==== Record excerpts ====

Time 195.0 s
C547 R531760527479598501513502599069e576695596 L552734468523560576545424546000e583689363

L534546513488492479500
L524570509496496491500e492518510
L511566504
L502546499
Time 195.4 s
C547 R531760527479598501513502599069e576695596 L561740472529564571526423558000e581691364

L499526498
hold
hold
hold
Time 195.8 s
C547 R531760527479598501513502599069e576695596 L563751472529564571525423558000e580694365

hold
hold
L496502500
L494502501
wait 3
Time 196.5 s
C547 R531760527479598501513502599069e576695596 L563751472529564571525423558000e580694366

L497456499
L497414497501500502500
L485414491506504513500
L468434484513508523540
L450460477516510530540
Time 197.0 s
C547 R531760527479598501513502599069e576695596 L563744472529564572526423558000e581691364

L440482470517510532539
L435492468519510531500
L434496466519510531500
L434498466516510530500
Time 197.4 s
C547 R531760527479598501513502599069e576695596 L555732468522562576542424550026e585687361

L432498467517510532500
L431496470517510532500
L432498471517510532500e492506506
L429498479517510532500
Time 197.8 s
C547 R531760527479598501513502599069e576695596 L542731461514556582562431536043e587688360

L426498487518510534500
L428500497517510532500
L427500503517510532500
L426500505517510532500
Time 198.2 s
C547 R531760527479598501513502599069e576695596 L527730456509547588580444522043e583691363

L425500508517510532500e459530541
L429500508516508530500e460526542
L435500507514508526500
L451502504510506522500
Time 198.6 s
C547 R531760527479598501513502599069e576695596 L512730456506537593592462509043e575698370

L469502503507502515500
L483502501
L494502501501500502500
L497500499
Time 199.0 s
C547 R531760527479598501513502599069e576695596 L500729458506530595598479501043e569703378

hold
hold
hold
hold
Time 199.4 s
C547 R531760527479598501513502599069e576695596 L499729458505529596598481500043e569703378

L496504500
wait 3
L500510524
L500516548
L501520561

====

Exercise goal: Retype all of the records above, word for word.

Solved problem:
Time 195.0 s
C547 R531760527479598501513502599069e576695596 L552734468523560576545424546000e583689363

L534546513488492479500
L524570509496496491500e492518510
L511566504
L502546499
Time 195.4 s
C547 R531760527479598501513502599069e576695596 L561740472529564571526423558000e581691364

L499526498
hold
hold
hold
Time 195.8 s
C547 R531760527479598501513502599069e576695596 L563751472529564571525423558000e580694365

hold
hold
L496502500
L494502501
wait 3
Time 196.5 s
C547 R531760527479598501513502599069e576695596 L563751472529564571525423558000e580694366

L497456499
L497414497501500502500
L485414491506504513500
L468434484513508523540
L450460477516510530540
Time 197.0 s
C547 R531760527479598501513502599069e576695596 L563744472529564572526423558000e581691364

L440482470517510532539
L435492468519510531500
L434496466519510531500
L434498466516510530500
Time 197.4 s
C547 R531760527479598501513502599069e576695596 L555732468522562576542424550026e585687361

L432498467517510532500
L431496470517510532500
L432498471517510532500e492506506
L429498479517510532500
Time 197.8 s
C547 R531760527479598501513502599069e576695596 L542731461514556582562431536043e587688360

L426498487518510534500
L428500497517510532500
L427500503517510532500
L426500505517510532500
Time 198.2 s
C547 R531760527479598501513502599069e576695596 L527730456509547588580444522043e583691363

L425500508517510532500e459530541
L429500508516508530500e460526542
L435500507514508526500
L451502504510506522500
Time 198.6 s
C547 R531760527479598501513502599069e576695596 L512730456506537593592462509043e575698370

L469502503507502515500
L483502501
L494502501501500502500
L497500499
Time 199.0 s
C547 R531760527479598501513502599069e576695596 L500729458506530595598479501043e569703378

hold
hold
hold
hold
Time 199.4 s
C547 R531760527479598501513502599069e576695596 L499729458505529596598481500043e569703378

L496504500
wait 3
L500510524
L500516548
L501520561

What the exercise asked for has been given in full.